— Глоберман опасный человек. Он совсем не ребенок. Ума у него много, а жалости — ни на грош. Если Сойхер что-нибудь заподозрит — для тебя это плохо закончится.
Но сам Яаков все более и более интересовался замечательным даром Большуа. Он буквально засыпал работника вопросами, так что под конец тот даже рассмеялся и ответил, что, к огромному сожалению, настоящего таланта у него нет.
— Как это — нет? — удивился Яаков.
— Мой отец! Вот у кого был настоящий талант! Он был владельцем передвижного кукольного театрикика. А я… Я лишь подражаю ему.
Большуа был весьма сентиментален, и поток слез, хлынувший из его глаз при одном воспоминании об умершем папе, был настолько обилен, что вскоре у него начало капать со щек прямо на рубашку.
— Ростом я тоже в моего дорогого папу, только он был худощав и подтянут, а не такой боров, как я.
Яаков спросил, как получилось, что он так растолстел, и Большуа рассказал ему, что однажды, в молодости, у него был возлюбленный.
— Каждую ночь я готовил ему и себе по порции забайоне, чтобы тело было сильным, а сердце любило. Потом мы расстались, но я продолжал готовить себе забайоне каждую ночь, чтобы оживить воспоминания, и съедал все подчистую, чтобы развеять тоску. Так я растолстел.
Яаков был очень смущен. Он никогда раньше не слышал о любви между двумя мужчинами, к тому же не знал, что означает слово забайоне, показавшееся ему странным и неприличным одновременно. Тогда Большуа убежал куда-то, вскоре вернувшись с двумя яйцами и бутылкой сладкого вина. Он отцедил меж расставленных пальцев желтки, добавил сахара и вина, вскипятил воды, взбил и дал попробовать Яакову.
— Очень вкусно, — промычал с набитым ртом Яаков, удивляясь легкости, с которой самые обыденные продукты превратились в такую роскошь.

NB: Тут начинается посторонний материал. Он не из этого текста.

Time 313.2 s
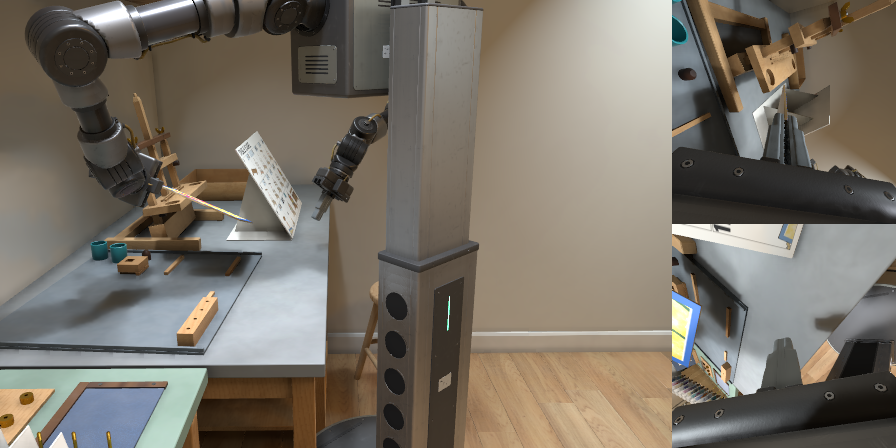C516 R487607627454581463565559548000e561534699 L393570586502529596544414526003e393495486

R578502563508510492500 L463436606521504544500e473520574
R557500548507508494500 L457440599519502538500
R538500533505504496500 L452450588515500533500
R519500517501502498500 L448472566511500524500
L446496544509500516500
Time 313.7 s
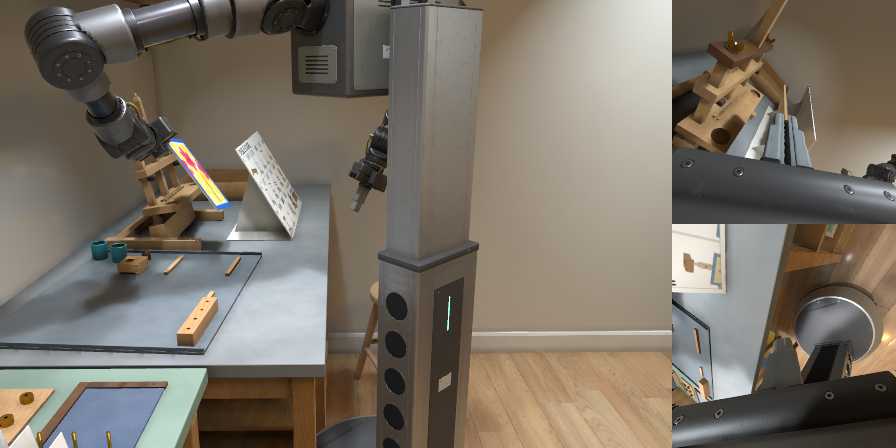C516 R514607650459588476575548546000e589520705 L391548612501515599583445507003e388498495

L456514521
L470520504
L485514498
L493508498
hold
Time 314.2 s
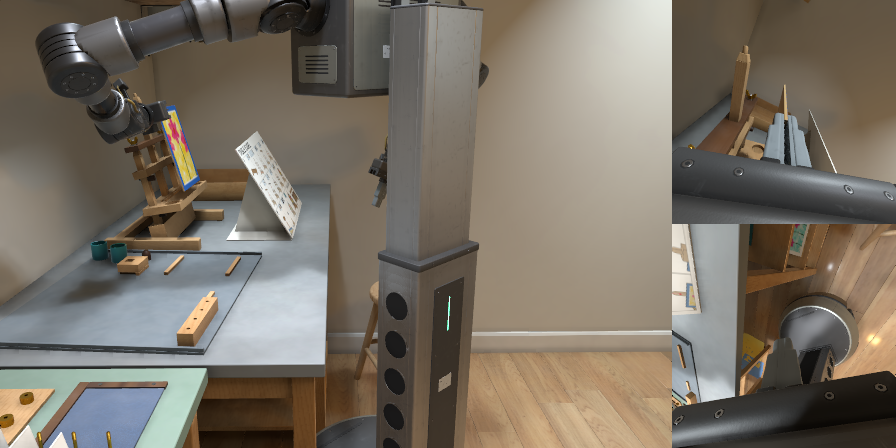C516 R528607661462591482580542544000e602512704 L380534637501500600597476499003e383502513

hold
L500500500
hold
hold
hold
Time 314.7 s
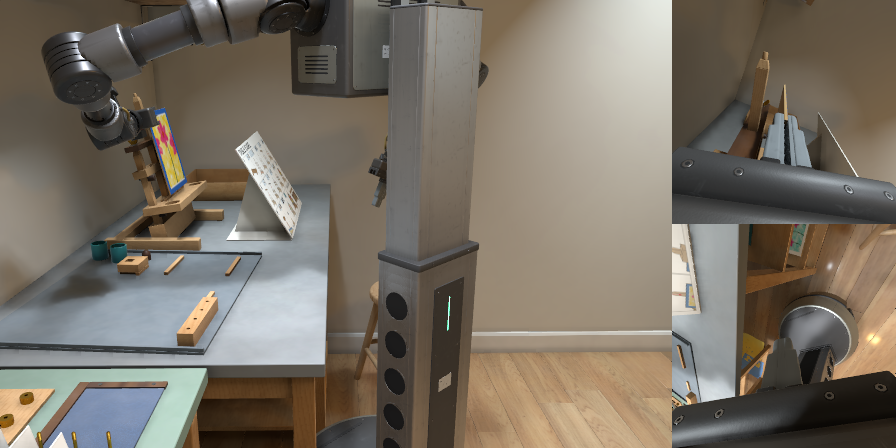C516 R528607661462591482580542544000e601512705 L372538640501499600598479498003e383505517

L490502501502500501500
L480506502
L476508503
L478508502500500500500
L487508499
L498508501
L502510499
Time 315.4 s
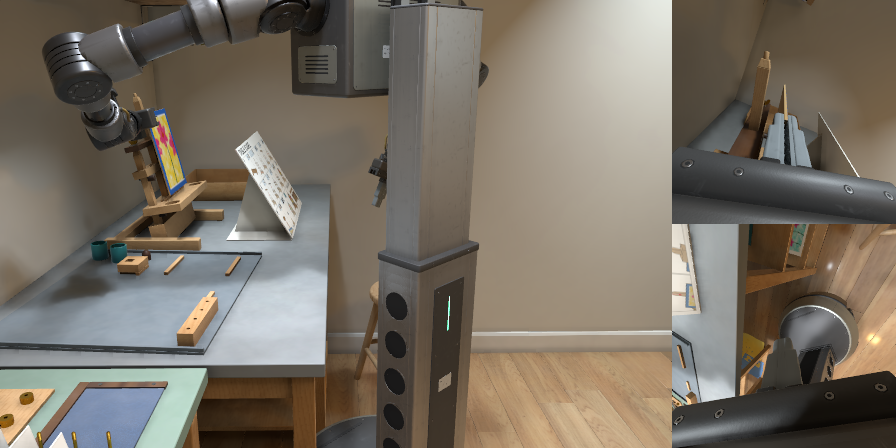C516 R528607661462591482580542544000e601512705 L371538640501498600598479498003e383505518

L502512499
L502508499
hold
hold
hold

— Если бы у тебя нашлась бутылка хорошего вина, Шейнфельд, это получилось бы еще вкуснее.
— Расскажи мне еще что-нибудь о своем отце, — попросил Яаков.
Подражание, по словам Большуа, настолько вошло в кровь папаши, что тот позабыл, как звучит его собственный голос, и разговаривал со всеми голосом последнего человека, с которым беседовал. Таким образом матери маленького Сальваторе становилось известно обо всех проказах и изменах своего муженька, когда тот, возвращаясь поздней ночью домой, разговаривал во сне голосами ее лучших подруг.

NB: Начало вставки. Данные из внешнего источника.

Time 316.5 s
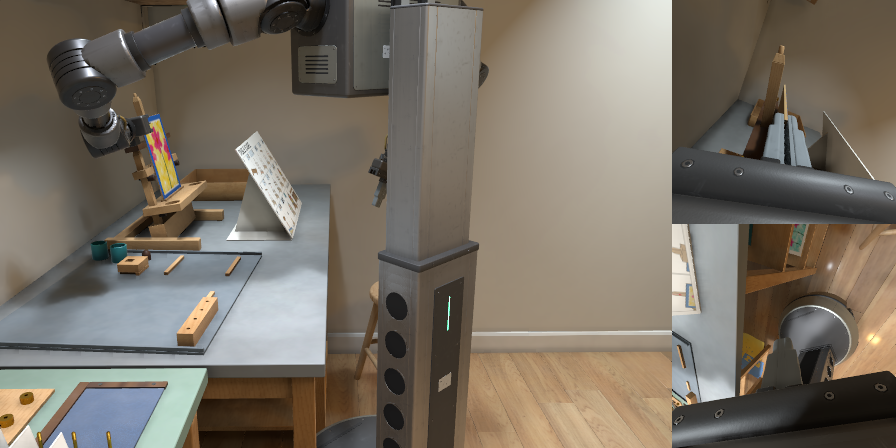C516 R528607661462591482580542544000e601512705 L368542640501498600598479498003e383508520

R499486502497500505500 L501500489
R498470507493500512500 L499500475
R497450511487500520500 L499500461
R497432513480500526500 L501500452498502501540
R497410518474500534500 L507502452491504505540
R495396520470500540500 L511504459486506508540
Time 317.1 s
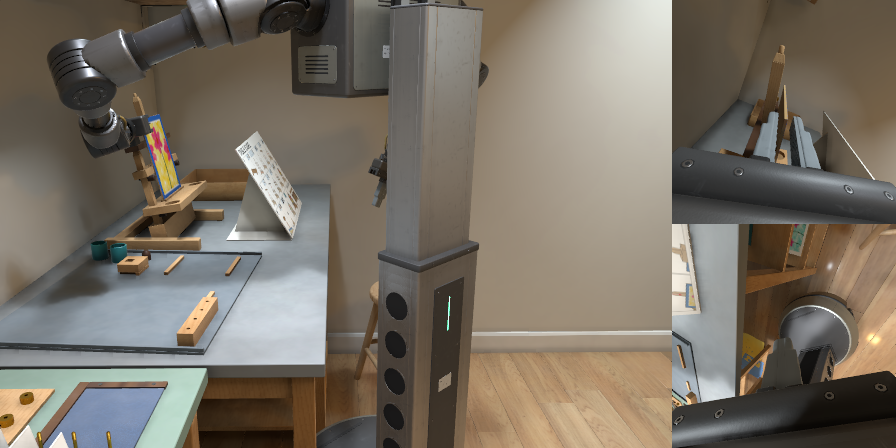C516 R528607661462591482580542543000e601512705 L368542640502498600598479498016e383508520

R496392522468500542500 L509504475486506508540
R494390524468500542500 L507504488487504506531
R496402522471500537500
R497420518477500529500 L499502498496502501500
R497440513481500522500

— Он не был таким, как я, — улыбнулся Большуа. — Папа любил женщин, а те отвечали ему любовью за то, что он умел преобразиться именно в того мужчину, который был им нужен.

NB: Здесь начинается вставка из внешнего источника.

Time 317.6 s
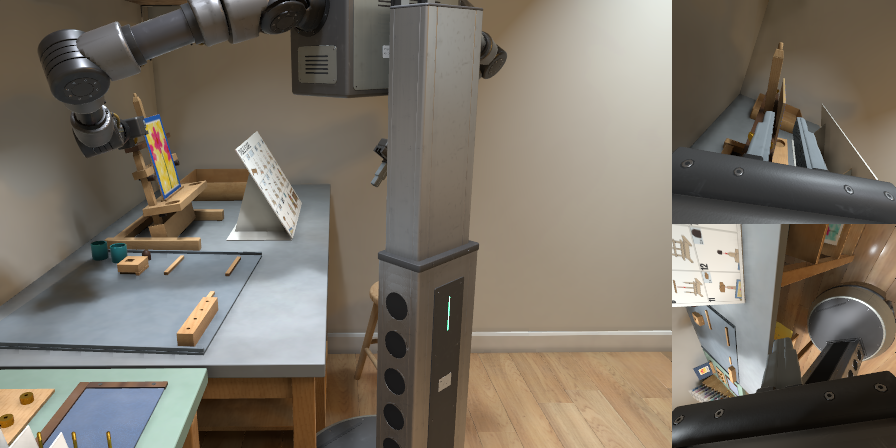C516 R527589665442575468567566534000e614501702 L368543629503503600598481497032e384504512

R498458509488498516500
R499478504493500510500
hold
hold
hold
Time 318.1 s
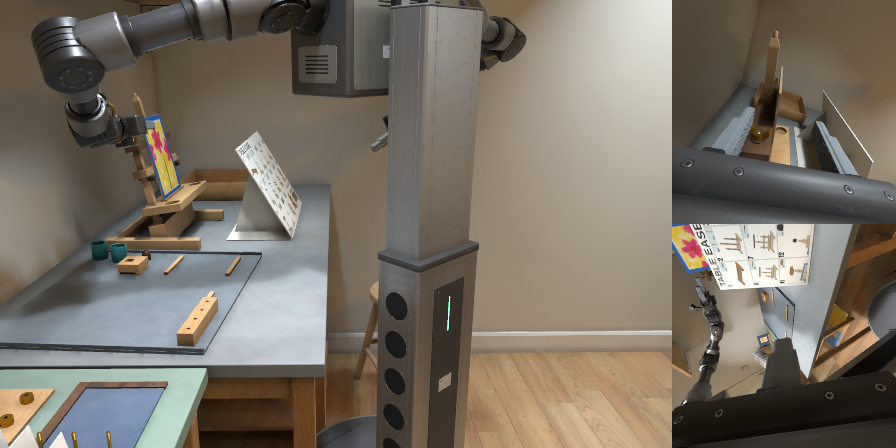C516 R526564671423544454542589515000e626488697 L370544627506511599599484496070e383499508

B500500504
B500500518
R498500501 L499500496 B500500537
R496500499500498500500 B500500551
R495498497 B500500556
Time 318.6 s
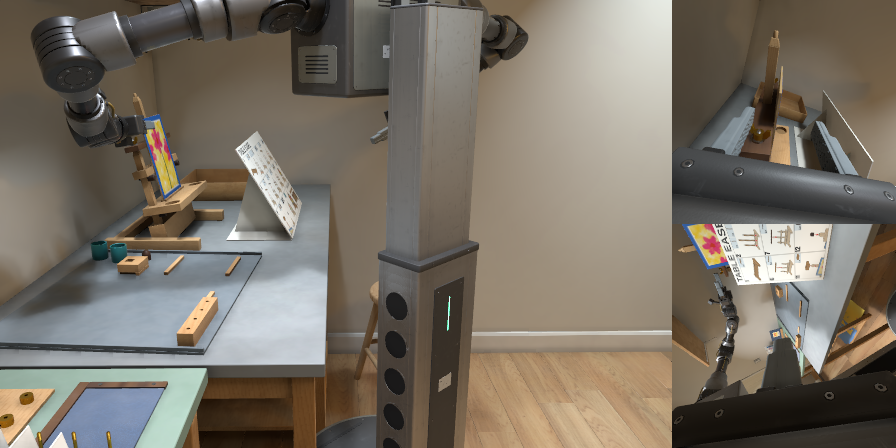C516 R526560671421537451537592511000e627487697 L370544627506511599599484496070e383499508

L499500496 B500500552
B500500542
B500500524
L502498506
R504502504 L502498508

— В кого? В кого же он преображался? — запальчиво воскликнул Яаков, надеясь получить ответ, который наконец развеет туман, нависший над его собственной любовью.
— Ты думаешь, наверное, что он им Казанову изображал. Им же был нужен… их собственный муж.
Яаков не знал, что и сказать.
— Они-то надеялись, что у него получится только приблизительно — чтобы было только похоже, но не совсем одно и то же, — веселился Большуа — ведь каждая женщина любит своего мужа, она лишь хотела бы внести несколько небольших изменений…
— Отчего же он умер? — поинтересовался Яаков.
— А нафка мина, — ответил Большуа голосом Шейнфельда. — Однажды он вернулся с похорон друга, не сказал никому ни слова, лег в кровать и умер. Поначалу никто ему не верил — все думали, что он подражает покойному приятелю, и никто ему не мешал. Когда же папаша стал дурно пахнуть, все поняли, что на этот раз он не притворяется.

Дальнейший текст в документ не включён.